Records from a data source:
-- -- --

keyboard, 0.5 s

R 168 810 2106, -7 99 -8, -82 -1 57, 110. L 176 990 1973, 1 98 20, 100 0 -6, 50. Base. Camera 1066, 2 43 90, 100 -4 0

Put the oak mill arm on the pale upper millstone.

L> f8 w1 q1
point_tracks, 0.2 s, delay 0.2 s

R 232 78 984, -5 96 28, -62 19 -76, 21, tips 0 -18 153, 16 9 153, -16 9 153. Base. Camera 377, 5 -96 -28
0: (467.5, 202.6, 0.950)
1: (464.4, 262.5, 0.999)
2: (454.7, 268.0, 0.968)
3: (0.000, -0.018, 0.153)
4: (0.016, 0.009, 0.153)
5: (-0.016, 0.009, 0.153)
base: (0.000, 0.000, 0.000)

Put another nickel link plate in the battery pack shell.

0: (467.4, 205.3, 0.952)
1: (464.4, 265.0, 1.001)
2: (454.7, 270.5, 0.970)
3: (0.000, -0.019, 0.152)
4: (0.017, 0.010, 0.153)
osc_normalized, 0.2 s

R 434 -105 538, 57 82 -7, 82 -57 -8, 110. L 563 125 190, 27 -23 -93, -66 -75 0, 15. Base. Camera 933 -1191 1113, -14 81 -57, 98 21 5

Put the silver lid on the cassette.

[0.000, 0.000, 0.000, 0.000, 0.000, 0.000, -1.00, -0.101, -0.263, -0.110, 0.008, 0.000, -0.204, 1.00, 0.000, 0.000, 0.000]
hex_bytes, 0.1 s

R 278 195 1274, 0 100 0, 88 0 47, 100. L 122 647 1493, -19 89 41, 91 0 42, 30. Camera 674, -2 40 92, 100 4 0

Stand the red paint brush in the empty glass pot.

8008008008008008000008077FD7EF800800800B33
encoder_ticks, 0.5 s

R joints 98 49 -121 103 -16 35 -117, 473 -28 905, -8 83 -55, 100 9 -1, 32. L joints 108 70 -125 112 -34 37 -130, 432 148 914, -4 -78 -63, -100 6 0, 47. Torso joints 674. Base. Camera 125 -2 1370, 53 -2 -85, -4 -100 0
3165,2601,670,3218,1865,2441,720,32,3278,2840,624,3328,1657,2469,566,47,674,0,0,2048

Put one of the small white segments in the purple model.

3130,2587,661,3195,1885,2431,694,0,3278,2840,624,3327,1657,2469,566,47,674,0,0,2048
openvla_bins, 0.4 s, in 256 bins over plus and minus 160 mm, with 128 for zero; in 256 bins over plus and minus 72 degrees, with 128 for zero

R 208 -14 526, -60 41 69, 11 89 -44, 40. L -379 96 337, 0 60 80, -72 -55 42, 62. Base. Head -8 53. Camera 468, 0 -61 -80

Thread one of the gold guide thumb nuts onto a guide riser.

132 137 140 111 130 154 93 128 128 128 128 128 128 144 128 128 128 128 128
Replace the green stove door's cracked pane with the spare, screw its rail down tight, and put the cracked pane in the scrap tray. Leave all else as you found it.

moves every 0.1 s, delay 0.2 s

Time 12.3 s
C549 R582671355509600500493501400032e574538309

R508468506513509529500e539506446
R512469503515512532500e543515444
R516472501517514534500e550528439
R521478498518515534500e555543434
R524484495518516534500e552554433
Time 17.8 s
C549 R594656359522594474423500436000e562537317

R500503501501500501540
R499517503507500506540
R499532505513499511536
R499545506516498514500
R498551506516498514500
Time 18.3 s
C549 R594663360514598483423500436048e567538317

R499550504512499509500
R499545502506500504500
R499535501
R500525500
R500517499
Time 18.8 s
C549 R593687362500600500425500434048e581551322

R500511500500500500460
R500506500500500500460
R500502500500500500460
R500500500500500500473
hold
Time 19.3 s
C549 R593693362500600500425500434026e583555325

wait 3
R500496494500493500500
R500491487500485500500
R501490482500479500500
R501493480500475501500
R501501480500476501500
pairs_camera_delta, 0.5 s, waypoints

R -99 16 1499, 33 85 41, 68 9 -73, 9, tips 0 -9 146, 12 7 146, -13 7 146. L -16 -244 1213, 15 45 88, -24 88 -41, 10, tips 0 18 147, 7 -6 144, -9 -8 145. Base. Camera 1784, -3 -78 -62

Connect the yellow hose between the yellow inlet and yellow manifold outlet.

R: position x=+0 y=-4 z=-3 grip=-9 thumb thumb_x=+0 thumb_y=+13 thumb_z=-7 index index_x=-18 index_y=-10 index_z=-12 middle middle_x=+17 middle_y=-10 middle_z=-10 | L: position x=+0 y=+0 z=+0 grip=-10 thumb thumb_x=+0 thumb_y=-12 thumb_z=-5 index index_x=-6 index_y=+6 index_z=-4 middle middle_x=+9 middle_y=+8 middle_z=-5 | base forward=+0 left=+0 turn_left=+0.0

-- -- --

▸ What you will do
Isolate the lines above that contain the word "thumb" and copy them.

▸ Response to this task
Thread one of the gold guide thumb nuts onto a guide riser.
R: position x=+0 y=-4 z=-3 grip=-9 thumb thumb_x=+0 thumb_y=+13 thumb_z=-7 index index_x=-18 index_y=-10 index_z=-12 middle middle_x=+17 middle_y=-10 middle_z=-10 | L: position x=+0 y=+0 z=+0 grip=-10 thumb thumb_x=+0 thumb_y=-12 thumb_z=-5 index index_x=-6 index_y=+6 index_z=-4 middle middle_x=+9 middle_y=+8 middle_z=-5 | base forward=+0 left=+0 turn_left=+0.0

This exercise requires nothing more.